Рассказ.Глава 3.
Дни потянулись однообразные, серые, как осеннее небо.
Асенька вставала затемно — раньше Фёдора, раньше петухов. На ощупь, в темноте, натягивала рубаху, заплетала косу, выходила во двор.
Утренний холод щипал босые ступни, от земли поднимался туман, молочный и плотный, как парное молоко.
Она шла к хлеву, где мычала незнакомая корова — Зорькой её звали, так же, как ту, домашнюю, но эта была чужая, с белым пятном на лбу и грустными глазами.
Доить корову Асенька умела — мать выучила.
Пальцы сами находили вымя, привычным ритмом выцеживали молоко, струя звонко била о стенки ведра.
Но всё было не так, как дома. Другой хлев, другая подстилка, другая лошадь за перегородкой — Гнедой спал стоя, вздрагивал во сне. Другие запахи: дёготь, прелое сено, мышиный помёт.
И тишина — не та, деревенская, уютная, а пустая, чужая, как в заброшенной избе.
Фёдор вставал позже.
Он любил понежиться на лавке, покряхтеть, почесаться. Иногда, когда Асенька возвращалась от коровы с полным подойником, он ещё спал — разметавшись, похрапывая, с открытым ртом.
Она ставила молоко в погреб, растапливала печь, ставила тесто, месила, топила. Работы было много — изба запущенная, всё в копоти, в паутине. Углы не метены, пол земляной, в выбоинах, на стенах — чёрные разводы от дыма.
Она скребла, мыла, выносила сор. Фёдор, проснувшись, выходил на крыльцо, курил, смотрел на неё из-под руки.
— Хлопочешь, — говорил он одобрительно. — Молодец. Из тебя выйдет толк.
Она молчала. С каждым днём ей становилось всё труднее говорить. Слова застревали в горле, как кости. Она отвечала односложно — «да», «нет», «сейчас», — и снова уходила в работу.
Работа спасала.
В работе можно было забыться — руки делают, а голова пустая. Только когда наступал вечер и в избе становилось темно, а Фёдор, насытившись, засыпал рядом, — тогда приходили мысли.
Тяжёлые, липкие, как дёготь. Она лежала с открытыми глазами, глядя в чёрный потолок, и вспоминала. Своё поле, свою реку, мать, бабку Палашу, утро на Селище, когда трава шептала. Теперь трава молчала. Или она разучилась слышать.

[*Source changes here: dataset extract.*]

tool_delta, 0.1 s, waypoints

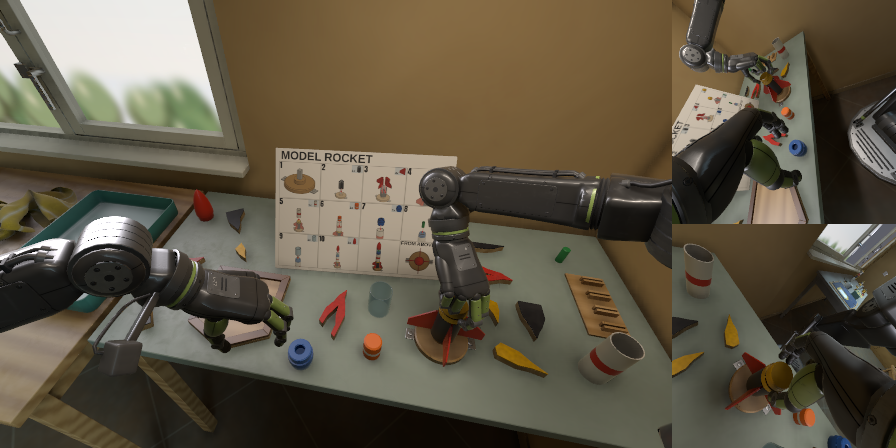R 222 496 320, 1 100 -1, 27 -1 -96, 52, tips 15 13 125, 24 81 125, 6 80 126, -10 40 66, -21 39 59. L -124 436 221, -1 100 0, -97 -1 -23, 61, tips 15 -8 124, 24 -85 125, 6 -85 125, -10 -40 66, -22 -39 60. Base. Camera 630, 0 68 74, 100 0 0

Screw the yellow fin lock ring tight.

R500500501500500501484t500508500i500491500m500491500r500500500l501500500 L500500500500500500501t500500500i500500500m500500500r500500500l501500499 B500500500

Через неделю Фёдор сказал:
— Завтра поедешь на базар. В город — двадцать вёрст. Продашь масло, яйца, купим муки и соли.
Асенька кивнула. Города она боялась — никогда там не бывала дальше церковного погоста. Но сказать не посмела.
Утром она встала ещё затемно, сложила товар в корзину, накинула тулуп.
Фёдор вёз её сам — Гнедой бежал рысью по ухабам, телегу трясло, ветер бил в лицо. Асенька смотрела на лес, на поля, на деревни, которые проплывали мимо, и думала: «Вот здесь я могла бы бежать. Свернуть в овраг, а там — в леса. Ищи-свищи».
Но рядом сидел Фёдор, его рука лежала на вожжах, и взгляд его был спокоен — он знал, что она никуда не денется.
В городе было шумно, грязно, пахло навозом и дешёвым табаком. Асенька стояла у своего воза, сжав корзину, и смотрела на прохожих — на барынь в шляпках с вуалями, на мужиков в картузах, на солдат с гармонями. Всё это было чужое, не её.
Она чувствовала себя щепкой в бурном потоке.
— Ты иди, — сказал Фёдор. — Я пока лошадь подкую. Возвращайся к полудню.
Она кивнула и пошла.
Сама не зная куда. Просто бродила по городу, смотрела на витрины лавок, на вывески, на извозчиков.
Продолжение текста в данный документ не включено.